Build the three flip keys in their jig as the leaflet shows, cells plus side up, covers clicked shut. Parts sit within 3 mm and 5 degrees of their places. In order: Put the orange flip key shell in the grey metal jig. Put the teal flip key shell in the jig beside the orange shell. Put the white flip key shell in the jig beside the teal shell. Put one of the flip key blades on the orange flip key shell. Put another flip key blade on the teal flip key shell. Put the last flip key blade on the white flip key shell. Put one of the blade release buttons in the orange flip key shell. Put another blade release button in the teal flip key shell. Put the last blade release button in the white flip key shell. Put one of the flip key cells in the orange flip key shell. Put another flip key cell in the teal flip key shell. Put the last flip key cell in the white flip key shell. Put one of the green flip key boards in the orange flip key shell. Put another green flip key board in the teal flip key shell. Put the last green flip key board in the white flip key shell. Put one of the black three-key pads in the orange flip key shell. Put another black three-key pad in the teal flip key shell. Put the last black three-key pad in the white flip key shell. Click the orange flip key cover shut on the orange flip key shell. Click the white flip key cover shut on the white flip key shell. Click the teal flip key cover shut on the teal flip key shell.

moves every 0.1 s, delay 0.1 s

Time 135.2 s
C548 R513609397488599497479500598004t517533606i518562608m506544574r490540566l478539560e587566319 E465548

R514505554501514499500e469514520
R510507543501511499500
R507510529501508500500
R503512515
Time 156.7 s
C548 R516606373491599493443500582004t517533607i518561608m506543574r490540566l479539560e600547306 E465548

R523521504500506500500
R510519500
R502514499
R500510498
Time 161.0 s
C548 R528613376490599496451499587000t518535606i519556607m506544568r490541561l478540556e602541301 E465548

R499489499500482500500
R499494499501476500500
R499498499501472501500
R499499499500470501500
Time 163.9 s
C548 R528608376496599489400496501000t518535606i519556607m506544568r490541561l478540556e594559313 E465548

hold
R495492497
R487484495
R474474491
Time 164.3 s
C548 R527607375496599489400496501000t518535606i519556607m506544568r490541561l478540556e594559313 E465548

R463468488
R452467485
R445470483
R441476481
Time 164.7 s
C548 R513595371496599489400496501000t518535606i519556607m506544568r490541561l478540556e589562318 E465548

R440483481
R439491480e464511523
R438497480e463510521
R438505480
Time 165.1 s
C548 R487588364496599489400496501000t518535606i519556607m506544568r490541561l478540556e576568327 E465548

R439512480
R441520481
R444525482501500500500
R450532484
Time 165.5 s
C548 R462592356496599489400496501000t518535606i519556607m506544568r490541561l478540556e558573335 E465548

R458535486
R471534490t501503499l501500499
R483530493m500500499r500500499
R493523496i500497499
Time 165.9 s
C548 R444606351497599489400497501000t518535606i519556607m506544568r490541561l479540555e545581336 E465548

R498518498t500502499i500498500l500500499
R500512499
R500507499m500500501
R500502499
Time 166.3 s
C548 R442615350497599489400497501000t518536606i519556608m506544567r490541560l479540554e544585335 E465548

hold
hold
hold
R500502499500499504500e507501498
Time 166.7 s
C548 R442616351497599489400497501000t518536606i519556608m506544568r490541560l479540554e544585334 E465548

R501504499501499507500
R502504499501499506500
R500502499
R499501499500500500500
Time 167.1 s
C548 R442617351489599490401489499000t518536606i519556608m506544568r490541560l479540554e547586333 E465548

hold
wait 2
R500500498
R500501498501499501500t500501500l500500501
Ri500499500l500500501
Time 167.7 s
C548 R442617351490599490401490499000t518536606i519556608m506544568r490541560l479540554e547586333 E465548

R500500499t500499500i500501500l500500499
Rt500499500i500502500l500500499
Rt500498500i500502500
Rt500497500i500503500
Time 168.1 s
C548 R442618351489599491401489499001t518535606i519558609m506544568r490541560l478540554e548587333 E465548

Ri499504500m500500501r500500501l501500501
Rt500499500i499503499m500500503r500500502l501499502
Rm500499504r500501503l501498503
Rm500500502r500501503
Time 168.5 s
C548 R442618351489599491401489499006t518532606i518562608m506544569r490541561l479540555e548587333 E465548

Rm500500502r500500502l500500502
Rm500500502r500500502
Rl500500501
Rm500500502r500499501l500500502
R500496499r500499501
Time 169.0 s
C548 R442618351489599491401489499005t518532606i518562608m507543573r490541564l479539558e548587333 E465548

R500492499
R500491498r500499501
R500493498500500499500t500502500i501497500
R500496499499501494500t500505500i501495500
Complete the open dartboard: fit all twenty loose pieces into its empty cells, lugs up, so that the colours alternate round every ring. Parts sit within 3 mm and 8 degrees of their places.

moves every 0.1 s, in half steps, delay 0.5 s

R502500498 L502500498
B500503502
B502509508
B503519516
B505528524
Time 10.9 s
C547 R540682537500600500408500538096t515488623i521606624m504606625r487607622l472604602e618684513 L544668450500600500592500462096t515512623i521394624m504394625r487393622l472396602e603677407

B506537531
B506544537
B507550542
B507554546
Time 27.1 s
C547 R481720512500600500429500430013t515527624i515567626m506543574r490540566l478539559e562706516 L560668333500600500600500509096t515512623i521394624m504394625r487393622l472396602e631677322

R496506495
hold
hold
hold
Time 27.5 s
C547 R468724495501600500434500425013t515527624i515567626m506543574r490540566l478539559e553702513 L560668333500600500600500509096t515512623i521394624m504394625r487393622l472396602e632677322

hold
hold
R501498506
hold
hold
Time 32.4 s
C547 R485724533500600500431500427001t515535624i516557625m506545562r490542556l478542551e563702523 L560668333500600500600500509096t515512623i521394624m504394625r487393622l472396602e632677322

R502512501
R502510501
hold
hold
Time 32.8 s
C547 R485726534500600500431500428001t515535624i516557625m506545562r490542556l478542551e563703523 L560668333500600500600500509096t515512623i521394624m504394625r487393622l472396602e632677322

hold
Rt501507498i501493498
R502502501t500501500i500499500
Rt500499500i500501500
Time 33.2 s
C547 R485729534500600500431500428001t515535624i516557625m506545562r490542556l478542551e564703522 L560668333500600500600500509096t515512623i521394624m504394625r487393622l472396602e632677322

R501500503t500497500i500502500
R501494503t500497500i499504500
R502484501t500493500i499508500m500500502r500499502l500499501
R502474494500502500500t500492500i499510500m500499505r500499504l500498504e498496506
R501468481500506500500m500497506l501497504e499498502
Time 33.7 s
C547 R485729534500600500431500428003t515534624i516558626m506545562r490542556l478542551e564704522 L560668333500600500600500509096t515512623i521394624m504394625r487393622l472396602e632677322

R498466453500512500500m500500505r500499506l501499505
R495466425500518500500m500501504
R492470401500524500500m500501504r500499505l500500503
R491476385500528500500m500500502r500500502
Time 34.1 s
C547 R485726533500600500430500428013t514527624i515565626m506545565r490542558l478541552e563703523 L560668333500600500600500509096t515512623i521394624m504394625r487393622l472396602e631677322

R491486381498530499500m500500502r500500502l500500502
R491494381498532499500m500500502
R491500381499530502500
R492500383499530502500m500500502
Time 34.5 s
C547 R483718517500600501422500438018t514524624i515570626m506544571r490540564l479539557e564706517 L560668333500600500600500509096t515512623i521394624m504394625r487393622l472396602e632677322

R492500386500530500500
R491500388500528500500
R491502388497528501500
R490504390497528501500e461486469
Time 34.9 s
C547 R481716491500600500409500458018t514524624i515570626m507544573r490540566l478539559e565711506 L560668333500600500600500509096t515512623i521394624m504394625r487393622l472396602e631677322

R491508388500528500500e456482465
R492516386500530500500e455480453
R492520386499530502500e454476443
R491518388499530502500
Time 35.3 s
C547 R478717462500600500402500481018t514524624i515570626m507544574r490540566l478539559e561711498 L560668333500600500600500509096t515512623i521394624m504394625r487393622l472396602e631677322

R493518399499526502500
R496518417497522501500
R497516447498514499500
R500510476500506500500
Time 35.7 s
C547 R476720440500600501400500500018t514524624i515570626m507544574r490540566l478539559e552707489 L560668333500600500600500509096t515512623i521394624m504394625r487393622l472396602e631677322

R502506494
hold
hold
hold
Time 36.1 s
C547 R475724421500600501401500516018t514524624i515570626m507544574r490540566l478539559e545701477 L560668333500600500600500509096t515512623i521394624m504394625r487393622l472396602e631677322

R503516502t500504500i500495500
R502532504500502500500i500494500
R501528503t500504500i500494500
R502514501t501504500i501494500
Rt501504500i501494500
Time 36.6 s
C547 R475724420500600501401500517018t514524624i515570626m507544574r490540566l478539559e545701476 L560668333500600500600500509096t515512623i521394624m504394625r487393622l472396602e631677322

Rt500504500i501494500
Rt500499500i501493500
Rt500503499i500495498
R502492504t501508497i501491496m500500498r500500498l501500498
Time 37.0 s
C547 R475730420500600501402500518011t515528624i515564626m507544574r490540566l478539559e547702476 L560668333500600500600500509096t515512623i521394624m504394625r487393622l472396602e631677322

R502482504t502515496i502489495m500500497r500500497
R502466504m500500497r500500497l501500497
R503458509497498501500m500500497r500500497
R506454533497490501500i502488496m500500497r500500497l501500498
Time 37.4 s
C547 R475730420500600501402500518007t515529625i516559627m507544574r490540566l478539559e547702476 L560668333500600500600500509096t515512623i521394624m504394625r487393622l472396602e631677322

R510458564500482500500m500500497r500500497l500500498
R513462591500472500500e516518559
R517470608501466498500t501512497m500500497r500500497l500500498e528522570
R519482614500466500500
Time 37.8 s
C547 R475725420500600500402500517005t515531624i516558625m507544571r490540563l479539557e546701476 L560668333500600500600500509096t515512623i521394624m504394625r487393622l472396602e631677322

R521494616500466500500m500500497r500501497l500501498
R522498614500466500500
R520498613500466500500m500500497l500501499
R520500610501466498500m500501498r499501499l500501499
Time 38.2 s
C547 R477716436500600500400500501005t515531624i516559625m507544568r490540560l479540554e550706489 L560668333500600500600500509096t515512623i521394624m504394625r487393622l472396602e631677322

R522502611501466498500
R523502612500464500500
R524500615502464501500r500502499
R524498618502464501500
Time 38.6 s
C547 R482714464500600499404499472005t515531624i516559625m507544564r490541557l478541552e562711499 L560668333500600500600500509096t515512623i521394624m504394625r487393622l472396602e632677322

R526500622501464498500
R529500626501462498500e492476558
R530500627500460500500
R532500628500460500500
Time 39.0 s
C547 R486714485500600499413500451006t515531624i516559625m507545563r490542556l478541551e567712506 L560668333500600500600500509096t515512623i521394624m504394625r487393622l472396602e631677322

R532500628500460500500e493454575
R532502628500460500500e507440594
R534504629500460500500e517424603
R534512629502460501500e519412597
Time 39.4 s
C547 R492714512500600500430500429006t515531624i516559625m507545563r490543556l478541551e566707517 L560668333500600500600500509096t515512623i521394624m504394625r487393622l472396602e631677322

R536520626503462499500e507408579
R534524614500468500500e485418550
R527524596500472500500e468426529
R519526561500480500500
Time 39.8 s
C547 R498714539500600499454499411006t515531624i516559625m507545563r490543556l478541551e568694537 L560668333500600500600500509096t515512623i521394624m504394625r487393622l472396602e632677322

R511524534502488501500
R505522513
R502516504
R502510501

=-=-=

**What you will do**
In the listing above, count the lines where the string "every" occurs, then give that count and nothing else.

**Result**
3